Greatest hits album by Jellyfish
- Released: May 6, 2006
- Genre: Power pop
- Length: 74:14
- Label: Virgin
- Producer: Albhy Galuten; Jack Joseph Puig; Andy Sturmer; Roger Joseph Manning Jr.;

Jellyfish chronology
| Fan Club (2002) | Best! (2006) | Radio Jellyfish (2013) |

= Best! (Jellyfish album) =

Best! is a greatest hits compilation by the 1990s pop band Jellyfish. The album was released in 2006 and featured twenty tracks. Twelve tracks were pulled from the band's two studio albums, Bellybutton and Spilt Milk.

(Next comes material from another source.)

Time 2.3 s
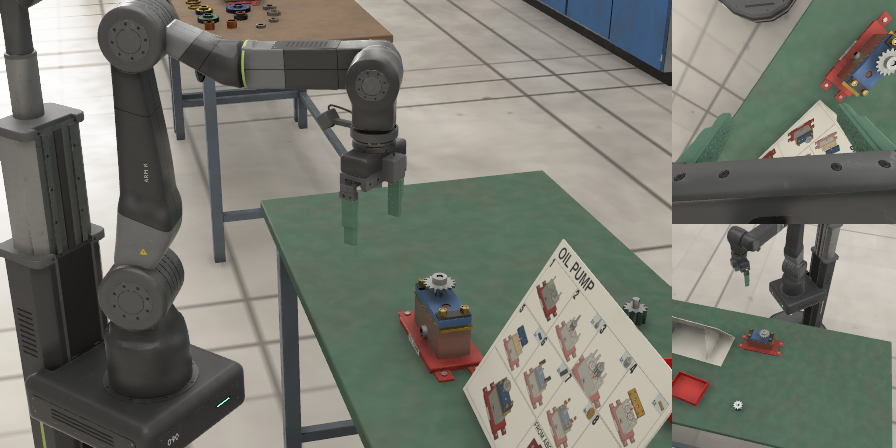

Four were live tracks, including a cover of Badfinger's "No Matter What," and two were demo recordings from the Spilt Milk session. "Ignorance is Bliss" was taken from Nintendo: White Knuckle Scorin', a various artists compilation with an accompanying storybook inspired by the video game Super Mario World. "Think About Your Troubles" was drawn from a 1995 Nilsson tribute album.

==Track listing==
All songs written by Roger Manning and Andy Sturmer, except where noted.
1. "Joining a Fan Club" – 4:05 (from Spilt Milk)
2. "The King is Half Undressed" – 3:48 (from Bellybutton)
3. "New Mistake" – 4:03 (from Spilt Milk)
4. "Now She Knows She's Wrong" – 2:36 (from Bellybutton)
5. "Bye, Bye, Bye" – 4:03 (from Spilt Milk)
6. "Worthless Heart" – 3:06
7. "Baby's Coming Back" (Sturmer) – 2:58 (from Bellybutton)
8. "He's My Best Friend" – 3:44 (from Spilt Milk)
9. "All I Want is Everything" (Sturmer) – 3:45 (from Bellybutton)
10. "Let 'Em In/That is Why" (Paul McCartney)/(Manning/Sturmer) – 4:57
11. "No Matter What" (Pete Ham) – 2:50
12. "Family Tree" – 4:11
13. "The Ghost at Number One" – 3:37 (from Spilt Milk)
14. "Too Much, Too Little, Too Late" – 3:17 (from Spilt Milk)
15. "I Wanna Stay Home" (Sturmer) – 4:06 (from Bellybutton)
16. "Glutton of Sympathy" – 3:49 (from Spilt Milk)
17. "The Man I Used to Be" – 4:46
18. "Calling Sarah" – 4:03
19. "Ignorance is Bliss" (Sturmer/Wirt) – 3:59 (from Nintendo: White Knuckle Scorin')
20. "Think About Your Troubles" (Harry Nilsson) – 2:35

Tracks 6 and 12 are demo recordings.

Tracks 10, 11, 17 and 18 are live recordings.